What began as a “visiting” position became “continuous” and Dejoie has earned countless honors during his nearly 15 years at Krannert, including the Purdue University Class of 1922 Award for Outstanding Innovation in “Helping Students Learn,” the Krannert Excellence in Undergraduate Teaching Award and multiple Distinguished Teacher recognitions at both the undergraduate and graduate school level.
Dejoie also has received numerous grants to help share his teaching skills with others, including Purdue’s Service-Learning Faculty Development Grant Program Award, an IMPACT Instructional Grant from the Center for Instructional Excellence, and a Summer Instructional Innovation Program Grant from the Office of the Provost.
In September 2015, Dejoie joined the ranks of other classroom greats with his induction as a Fellow in the Purdue University Teaching Academy, which represents the best teaching faculty across campus and is among the University’s highest honors. Although faculty are nominated and selected by their peers to join this esteemed group, Dejoie feels equally honored by the praise and success of his students.
“I had the great opportunity to learn and work with Dr. D during my last year at Purdue,” says Kenneth Dorado (BSIM ’02), now a senior consultant in Risk Advisory Services in Chicago. “Not only does he bring real world experience to his already vivid and enthusiastic classes, he is also a great and encouraging mentor who is always there to guide you in the right direction.”
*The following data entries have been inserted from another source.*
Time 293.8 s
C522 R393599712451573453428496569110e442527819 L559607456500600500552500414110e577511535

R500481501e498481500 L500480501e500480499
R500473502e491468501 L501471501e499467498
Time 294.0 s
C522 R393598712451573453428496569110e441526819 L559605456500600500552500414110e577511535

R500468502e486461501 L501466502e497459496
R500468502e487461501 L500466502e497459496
For Doug Booth (BSM ’13), it was a shared curiosity for the intersection between business and technology he discovered in one of his first management information systems courses taught by Dejoie.
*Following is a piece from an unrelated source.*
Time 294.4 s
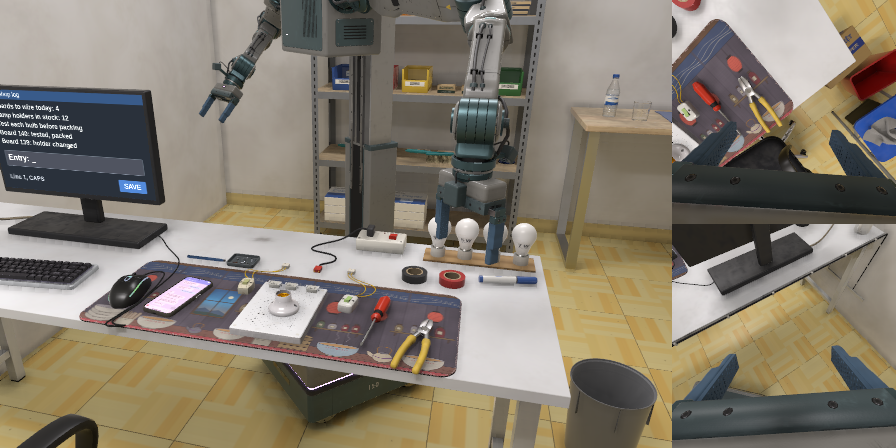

“Dr. D was really passionate about what he taught and I think that passion just spilled right over into me,” says Booth, who credits his MIS coursework with helping him land a job with ExactTarget, a growing technology firm in Indianapolis that was acquired by Salesforce.com. “My MIS courses prepared me well with a general coding background as well as gave me the broad overview I need to manage a project effectively.”
When Sarah Wheeler (BSM’12) was interviewing for her current position as an IT solutions manager at Microsoft, she was the only candidate with a major in business applying for a technology-based job. Once again, Dr. D’s teaching mastery helped make the difference.
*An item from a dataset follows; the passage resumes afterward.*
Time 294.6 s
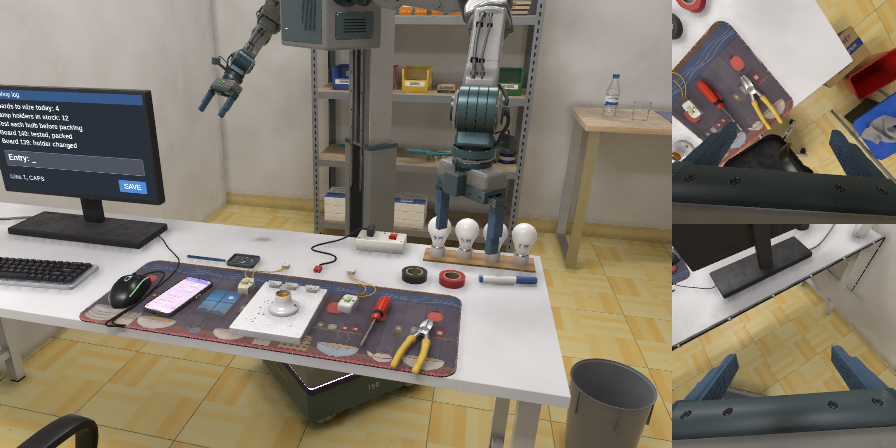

“The MIS classes I had at Purdue, particularly those with Dr. D, really prepared me for the interview and the job,” she says. “They led me through the processes and gave me the necessary tools to tackle large, comprehensive projects one piece at a time.”
Fortunately for Krannert and its students, Dejoie doesn’t expect to leave the classroom anytime soon.
“In some ways, my current role provides more job stability than a tenure-track position and allows me to focus primarily on teaching, but it’s about more than that,” he says.
“My wife and I had three of our five children here," Dejoie says. "The two that weren't born in the area have been here since they were toddlers. My oldest daughter, Julianne, has been accepted into the prestigious Business Opportunity Program in Krannert and will start her college career this summer. This summer will be my 15th summer teaching in BOP and my daughter will be one of the students in my class.
Dejoie added, "I work with some of the greatest minds in my field. This is our home. Purdue is part of our family.”